> By its nature, K8s is designed to host stateless apps. It is fantastic at doing this, to be clear. I love K8s. But a system where the nodes can (and should, if you're taking advantage of spot pricing) disappear with a few minutes' warning is not a great host for an RDBMS.
Why is this a problem? A typical deployment will have multiple replicas, with (hopefully) small replication lag. Those should be able to be promoted to be the new primary within a minute.
> A typical deployment will have multiple replicas, with (hopefully) small replication lag. Those should be able to be promoted to be the new primary within a minute.
What happens within that minute to database writes?
Well, the problem is a little bit more complicated than just having replicas.
You cannot build operational procedures based on “hope”.
High replication lag occurs for many many reasons (and they are not a rare event, or something that you can prevent). As well as network partitions.

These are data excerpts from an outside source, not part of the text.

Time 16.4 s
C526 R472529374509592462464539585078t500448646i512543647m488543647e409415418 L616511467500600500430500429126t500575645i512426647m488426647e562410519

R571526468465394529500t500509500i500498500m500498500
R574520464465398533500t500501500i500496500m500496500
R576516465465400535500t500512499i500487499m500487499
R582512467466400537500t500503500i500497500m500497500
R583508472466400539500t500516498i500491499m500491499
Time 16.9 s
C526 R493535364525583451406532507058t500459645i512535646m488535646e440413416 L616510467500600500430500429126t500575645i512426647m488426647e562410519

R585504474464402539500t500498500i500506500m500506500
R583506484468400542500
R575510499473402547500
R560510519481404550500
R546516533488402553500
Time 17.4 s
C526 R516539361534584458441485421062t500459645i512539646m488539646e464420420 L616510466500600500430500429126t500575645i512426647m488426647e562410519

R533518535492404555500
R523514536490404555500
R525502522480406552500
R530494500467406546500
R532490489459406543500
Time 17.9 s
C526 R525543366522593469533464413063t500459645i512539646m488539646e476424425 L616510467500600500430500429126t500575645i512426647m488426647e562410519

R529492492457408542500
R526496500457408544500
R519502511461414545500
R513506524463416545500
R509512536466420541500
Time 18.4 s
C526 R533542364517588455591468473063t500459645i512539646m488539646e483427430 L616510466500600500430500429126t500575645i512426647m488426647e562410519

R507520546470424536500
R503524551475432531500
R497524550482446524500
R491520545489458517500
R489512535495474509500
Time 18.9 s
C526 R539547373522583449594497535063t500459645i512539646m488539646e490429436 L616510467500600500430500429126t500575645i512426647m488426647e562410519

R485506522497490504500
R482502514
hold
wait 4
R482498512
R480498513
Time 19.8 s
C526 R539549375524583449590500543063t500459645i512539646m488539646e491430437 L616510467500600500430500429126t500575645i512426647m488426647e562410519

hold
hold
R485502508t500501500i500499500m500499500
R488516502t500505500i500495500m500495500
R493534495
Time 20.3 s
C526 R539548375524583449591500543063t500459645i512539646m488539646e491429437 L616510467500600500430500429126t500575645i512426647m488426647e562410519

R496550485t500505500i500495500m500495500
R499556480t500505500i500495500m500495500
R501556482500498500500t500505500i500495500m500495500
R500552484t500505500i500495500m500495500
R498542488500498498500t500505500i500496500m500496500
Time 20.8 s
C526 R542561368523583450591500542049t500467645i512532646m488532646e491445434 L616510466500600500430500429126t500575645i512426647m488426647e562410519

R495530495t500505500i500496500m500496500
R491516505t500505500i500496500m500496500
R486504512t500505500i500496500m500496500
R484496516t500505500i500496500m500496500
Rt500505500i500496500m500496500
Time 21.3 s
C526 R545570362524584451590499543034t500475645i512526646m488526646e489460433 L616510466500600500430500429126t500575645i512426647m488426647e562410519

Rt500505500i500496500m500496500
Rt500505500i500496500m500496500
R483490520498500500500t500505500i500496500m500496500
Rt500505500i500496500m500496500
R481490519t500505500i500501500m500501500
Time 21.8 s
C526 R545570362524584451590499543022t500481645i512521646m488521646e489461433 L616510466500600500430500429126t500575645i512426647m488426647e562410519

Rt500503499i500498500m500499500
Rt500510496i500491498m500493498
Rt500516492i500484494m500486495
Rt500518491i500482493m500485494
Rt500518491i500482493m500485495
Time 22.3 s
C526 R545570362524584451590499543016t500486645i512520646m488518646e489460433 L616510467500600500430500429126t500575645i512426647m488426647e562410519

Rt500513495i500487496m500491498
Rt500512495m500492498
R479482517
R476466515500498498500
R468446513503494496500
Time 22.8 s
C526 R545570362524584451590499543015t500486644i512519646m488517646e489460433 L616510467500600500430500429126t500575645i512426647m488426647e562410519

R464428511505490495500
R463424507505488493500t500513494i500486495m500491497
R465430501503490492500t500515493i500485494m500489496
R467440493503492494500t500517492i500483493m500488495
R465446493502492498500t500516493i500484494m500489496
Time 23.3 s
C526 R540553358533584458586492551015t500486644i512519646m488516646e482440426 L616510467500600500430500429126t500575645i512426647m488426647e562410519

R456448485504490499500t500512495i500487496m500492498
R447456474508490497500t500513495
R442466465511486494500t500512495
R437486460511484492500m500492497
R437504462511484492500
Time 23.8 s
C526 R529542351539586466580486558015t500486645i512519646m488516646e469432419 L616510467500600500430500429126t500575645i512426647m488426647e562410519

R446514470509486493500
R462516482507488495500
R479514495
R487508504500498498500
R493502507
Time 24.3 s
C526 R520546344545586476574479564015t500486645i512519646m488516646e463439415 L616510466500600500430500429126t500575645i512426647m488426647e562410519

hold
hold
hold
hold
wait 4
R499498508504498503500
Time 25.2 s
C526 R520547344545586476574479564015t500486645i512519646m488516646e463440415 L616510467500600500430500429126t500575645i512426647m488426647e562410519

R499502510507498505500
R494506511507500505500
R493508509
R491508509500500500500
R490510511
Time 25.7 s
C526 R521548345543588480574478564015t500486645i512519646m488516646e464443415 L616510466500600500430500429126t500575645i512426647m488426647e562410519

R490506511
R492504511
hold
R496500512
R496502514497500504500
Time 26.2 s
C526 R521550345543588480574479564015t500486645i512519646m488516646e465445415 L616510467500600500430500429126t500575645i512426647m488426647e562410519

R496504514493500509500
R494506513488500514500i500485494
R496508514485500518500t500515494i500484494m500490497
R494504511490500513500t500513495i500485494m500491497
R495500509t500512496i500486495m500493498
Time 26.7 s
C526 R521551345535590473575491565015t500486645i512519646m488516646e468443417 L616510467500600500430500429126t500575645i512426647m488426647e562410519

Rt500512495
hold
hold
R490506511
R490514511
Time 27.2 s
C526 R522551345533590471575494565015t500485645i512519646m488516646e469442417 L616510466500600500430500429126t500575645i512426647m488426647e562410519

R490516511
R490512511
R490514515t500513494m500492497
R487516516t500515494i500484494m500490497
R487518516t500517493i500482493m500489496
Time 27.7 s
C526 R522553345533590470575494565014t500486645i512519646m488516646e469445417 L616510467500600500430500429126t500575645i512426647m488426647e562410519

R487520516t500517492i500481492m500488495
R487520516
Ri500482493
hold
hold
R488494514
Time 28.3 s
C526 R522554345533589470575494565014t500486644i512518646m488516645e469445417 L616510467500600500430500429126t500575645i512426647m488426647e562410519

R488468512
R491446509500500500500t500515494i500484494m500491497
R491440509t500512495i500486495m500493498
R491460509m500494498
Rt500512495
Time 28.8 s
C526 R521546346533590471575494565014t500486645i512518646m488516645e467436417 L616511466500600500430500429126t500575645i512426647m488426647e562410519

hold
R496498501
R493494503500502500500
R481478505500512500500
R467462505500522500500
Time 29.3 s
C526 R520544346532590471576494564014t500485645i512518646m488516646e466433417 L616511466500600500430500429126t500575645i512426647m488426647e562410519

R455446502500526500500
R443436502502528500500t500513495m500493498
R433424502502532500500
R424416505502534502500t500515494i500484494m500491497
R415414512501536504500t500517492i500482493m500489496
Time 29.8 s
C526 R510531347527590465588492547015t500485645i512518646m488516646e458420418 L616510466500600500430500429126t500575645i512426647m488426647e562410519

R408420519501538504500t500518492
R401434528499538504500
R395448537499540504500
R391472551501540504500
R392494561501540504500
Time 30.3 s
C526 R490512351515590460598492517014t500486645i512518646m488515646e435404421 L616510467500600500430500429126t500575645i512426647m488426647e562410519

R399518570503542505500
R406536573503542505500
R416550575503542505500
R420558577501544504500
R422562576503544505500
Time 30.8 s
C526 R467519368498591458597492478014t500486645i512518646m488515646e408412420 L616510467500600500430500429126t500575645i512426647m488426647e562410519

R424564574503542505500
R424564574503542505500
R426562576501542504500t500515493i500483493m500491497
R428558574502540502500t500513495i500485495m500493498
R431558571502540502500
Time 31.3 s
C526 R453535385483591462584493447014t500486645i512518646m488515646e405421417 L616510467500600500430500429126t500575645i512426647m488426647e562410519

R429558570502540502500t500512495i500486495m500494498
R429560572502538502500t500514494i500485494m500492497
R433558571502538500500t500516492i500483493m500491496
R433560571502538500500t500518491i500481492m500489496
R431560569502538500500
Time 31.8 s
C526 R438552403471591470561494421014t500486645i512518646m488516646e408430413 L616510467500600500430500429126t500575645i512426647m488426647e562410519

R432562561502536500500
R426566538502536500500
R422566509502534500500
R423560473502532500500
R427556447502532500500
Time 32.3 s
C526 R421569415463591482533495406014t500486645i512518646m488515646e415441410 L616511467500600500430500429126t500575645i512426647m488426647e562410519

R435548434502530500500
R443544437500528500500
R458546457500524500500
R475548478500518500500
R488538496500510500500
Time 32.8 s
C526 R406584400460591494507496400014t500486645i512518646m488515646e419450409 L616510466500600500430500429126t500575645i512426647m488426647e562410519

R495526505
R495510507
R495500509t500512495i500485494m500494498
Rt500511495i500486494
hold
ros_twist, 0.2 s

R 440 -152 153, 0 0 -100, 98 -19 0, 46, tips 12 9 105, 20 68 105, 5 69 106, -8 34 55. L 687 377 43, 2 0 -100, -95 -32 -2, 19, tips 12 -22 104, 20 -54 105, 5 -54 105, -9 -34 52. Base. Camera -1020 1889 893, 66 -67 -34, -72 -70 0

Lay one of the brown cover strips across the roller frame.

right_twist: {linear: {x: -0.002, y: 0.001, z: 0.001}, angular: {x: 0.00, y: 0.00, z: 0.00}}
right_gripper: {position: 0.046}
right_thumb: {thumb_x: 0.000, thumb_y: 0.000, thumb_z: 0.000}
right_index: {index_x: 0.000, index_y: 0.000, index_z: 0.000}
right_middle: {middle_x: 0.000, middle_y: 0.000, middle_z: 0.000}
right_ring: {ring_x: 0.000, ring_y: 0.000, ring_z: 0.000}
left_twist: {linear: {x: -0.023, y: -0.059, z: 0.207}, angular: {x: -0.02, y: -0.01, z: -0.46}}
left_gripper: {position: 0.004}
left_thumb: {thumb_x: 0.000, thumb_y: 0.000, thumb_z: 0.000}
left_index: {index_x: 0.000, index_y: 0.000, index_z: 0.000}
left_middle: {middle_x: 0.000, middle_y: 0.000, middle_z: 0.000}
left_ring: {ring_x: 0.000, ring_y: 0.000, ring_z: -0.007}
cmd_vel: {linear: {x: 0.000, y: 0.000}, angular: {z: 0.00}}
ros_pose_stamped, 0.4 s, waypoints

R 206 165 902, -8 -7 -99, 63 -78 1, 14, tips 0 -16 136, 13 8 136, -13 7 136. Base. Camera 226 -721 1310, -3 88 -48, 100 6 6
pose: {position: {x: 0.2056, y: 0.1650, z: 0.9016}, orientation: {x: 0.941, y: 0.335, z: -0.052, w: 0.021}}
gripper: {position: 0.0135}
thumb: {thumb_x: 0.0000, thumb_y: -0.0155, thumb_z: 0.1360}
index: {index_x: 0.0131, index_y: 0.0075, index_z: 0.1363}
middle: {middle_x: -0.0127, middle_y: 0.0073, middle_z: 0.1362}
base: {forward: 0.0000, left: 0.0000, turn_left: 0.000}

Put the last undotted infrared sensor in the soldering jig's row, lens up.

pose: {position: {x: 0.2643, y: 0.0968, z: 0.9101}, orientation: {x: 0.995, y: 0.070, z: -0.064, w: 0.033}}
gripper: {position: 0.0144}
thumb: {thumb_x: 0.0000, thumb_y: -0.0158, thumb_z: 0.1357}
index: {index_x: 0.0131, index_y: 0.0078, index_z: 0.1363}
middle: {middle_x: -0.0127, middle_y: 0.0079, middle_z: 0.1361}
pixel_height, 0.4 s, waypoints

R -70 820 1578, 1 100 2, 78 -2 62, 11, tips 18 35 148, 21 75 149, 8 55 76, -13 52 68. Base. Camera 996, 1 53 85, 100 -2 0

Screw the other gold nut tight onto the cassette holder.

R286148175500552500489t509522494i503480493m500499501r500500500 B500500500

Replication and binary logs can get corrupted, there can be deadlocks, duplicated row errors, etc.
The thing is that database administration is a broad and complicated topic, a small mistake or the lack of understanding how these systems work can easily lead to huge data losses.
Ah yes, HN. You know there are billions of sites(wp mostly), LoB apps etc that run on 1 mysql/pg/etc instance right? Replicas are not typical and a tiny minority.
OP was talking about 'typical database setup' being a replicated db. It's not typical. Nor is the use of k8s for stuff outside HN and massive companies. Not that I mentioned k8s anyway.
Why is this a problem? A typical deployment will have multiple replicas, with (hopefully) small replication lag. Those should be able to be promoted to be the new primary within a minute.